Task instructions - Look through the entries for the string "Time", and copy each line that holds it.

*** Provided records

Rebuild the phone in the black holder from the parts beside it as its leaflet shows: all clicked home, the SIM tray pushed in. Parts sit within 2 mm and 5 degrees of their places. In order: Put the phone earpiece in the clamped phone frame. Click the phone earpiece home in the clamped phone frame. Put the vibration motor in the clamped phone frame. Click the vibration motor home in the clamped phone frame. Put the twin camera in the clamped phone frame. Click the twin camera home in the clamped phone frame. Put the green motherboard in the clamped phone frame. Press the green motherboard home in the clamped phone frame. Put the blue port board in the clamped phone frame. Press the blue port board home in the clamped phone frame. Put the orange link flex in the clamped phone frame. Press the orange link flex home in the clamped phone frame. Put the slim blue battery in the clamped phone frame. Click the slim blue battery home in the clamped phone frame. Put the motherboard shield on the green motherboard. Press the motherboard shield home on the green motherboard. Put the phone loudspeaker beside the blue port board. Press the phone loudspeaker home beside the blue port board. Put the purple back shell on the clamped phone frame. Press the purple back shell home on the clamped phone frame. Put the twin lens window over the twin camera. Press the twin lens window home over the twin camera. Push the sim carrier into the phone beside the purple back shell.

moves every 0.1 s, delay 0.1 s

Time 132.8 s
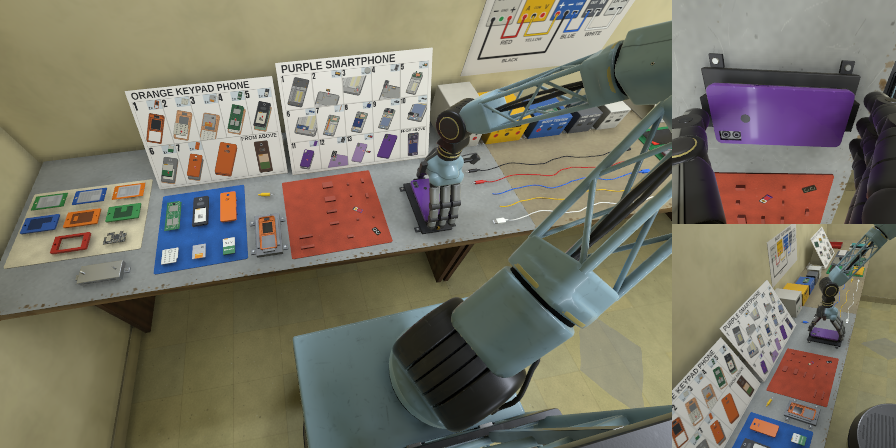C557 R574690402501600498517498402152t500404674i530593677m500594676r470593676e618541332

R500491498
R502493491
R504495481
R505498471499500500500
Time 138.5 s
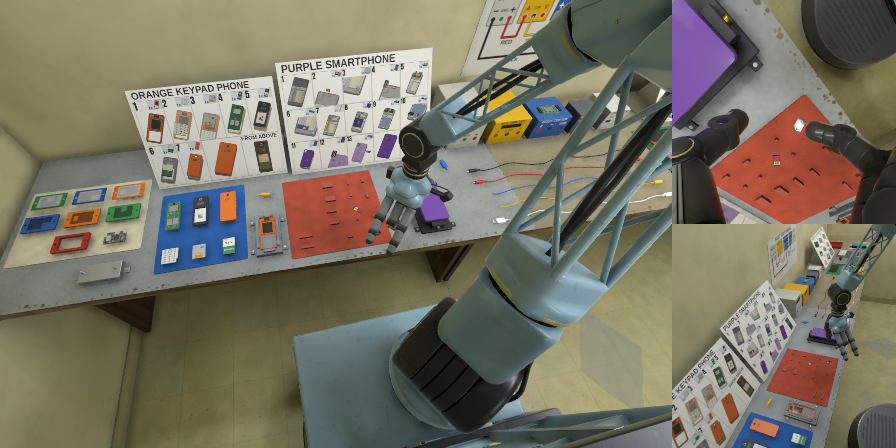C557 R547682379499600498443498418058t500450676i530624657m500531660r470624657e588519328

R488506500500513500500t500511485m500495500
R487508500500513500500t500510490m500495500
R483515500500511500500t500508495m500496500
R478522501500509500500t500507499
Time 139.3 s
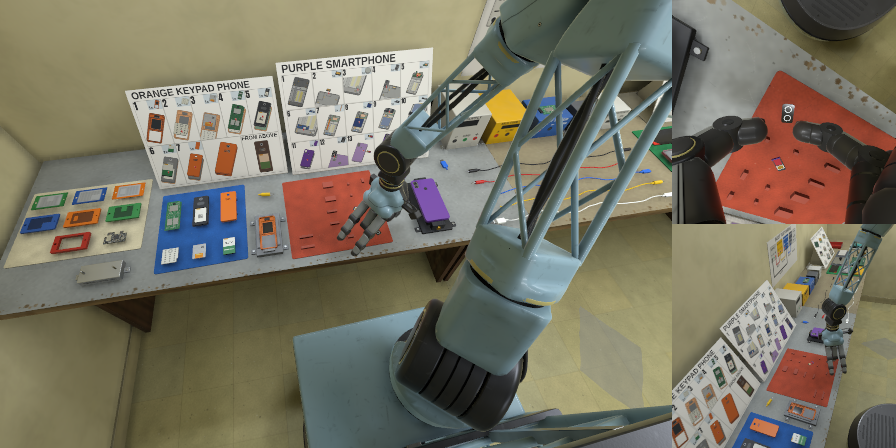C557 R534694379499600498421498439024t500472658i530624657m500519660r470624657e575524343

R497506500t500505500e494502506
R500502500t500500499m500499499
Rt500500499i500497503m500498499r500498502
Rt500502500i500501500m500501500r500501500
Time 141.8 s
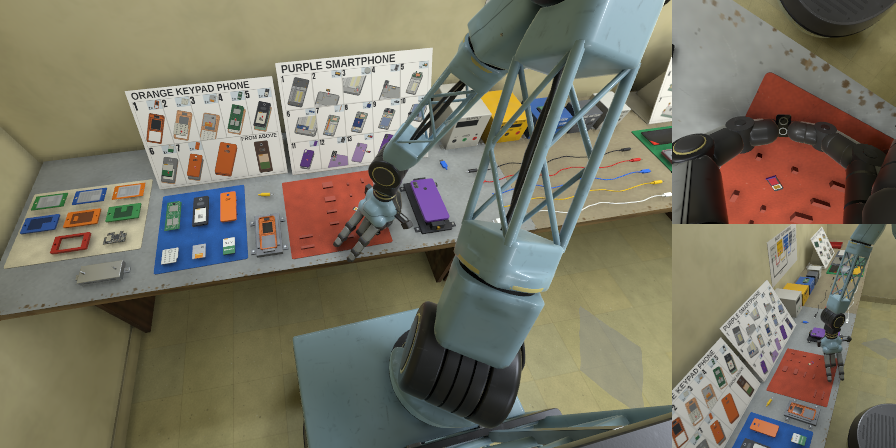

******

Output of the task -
Time 132.8 s
Time 138.5 s
Time 139.3 s
Time 141.8 s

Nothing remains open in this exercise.